SPECTROSCOPY OF METASTABLE $N(^{2}D)$ AND $Ne(^{3}P_{2})$ ATOMS ISOLATED BY SOLID HELIUM

Abstract

The discovery of the Impurity-Helium Solid Phase $(IHSP)^{1}$ allows to achieve a reliable long-time isolation of metastable species by helium. The long-lived nitrogen $N(^{2}D)$ atoms seem to be a persuading spectroscopic object here. They turn out to survive more than $10^{4}$ s in IHSP with radiative decay caused solely by a heavy particle (nitrogen molecule or rare gas atom) $neighborhood^{2}$. The comparison of atomic $N(^{2}D \to {^{4}}S)$ at $\lambda \approx 520$ nm and atom-molecular vibronic $N(^{2}D) - N_{2}(/nu=0) \to N(^{4}S) - N_{2}(/nu=1)$ at $ \lambda \approx 595$ nm luminescences have confirmed that the molecular-like spectra shapes are consequense of the excimer state formation. The excimer-like nature of isolated $N(^{2}D)$- Rg pairs $(Rg \equiv Ne, Ar, Kr, Xe)$ is evidenced by their both spectra shapes and luminescence lifetimes observed.
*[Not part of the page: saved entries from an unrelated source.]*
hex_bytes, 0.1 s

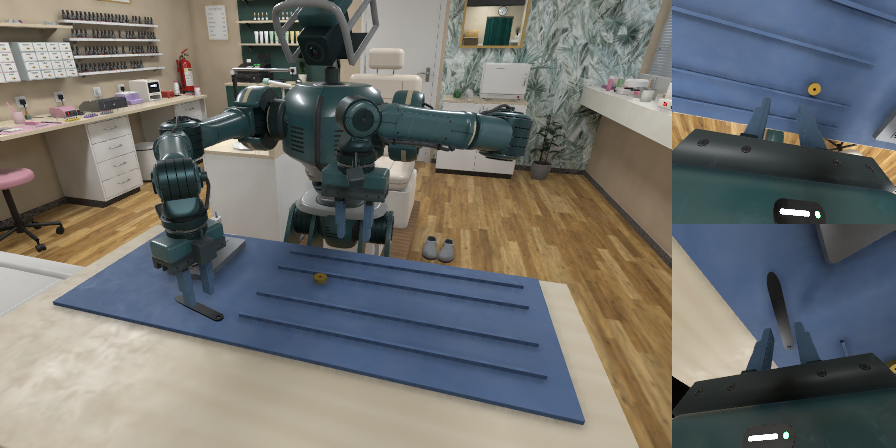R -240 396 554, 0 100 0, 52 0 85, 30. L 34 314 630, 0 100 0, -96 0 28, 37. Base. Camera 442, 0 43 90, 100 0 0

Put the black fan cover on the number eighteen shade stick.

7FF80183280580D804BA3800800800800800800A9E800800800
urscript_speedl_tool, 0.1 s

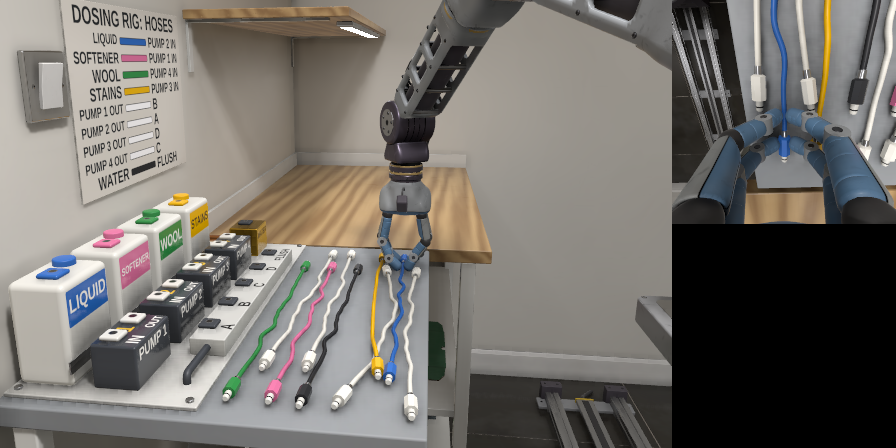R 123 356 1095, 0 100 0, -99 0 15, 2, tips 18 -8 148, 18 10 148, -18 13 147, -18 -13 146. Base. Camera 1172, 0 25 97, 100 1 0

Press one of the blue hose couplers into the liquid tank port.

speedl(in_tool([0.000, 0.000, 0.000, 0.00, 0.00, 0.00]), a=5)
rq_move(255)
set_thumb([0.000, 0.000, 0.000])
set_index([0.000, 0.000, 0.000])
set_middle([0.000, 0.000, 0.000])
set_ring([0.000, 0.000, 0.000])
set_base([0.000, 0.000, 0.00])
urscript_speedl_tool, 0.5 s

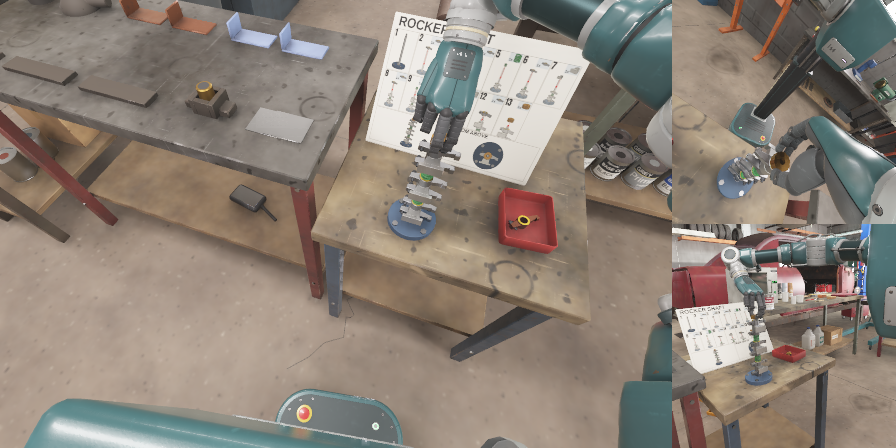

Thermoluminescence studies give the energy barrier for two isolated in IHSP neighboring heavy particles fusion, $E_{act} = 40 \pm 4 K^{2}$. In contrast LIF study of the isolated in IHSP solitary $Ne(^{3}P_{2})$ atoms has shown the lines nonbroadened and nonshifted with experimental accuracy of $0.06 {\AA}$, in spite $Ne(^{3}P)$ atom is close analog of alkali ones for which large spectra disturbance by both liquid and solid helium have been elucidated.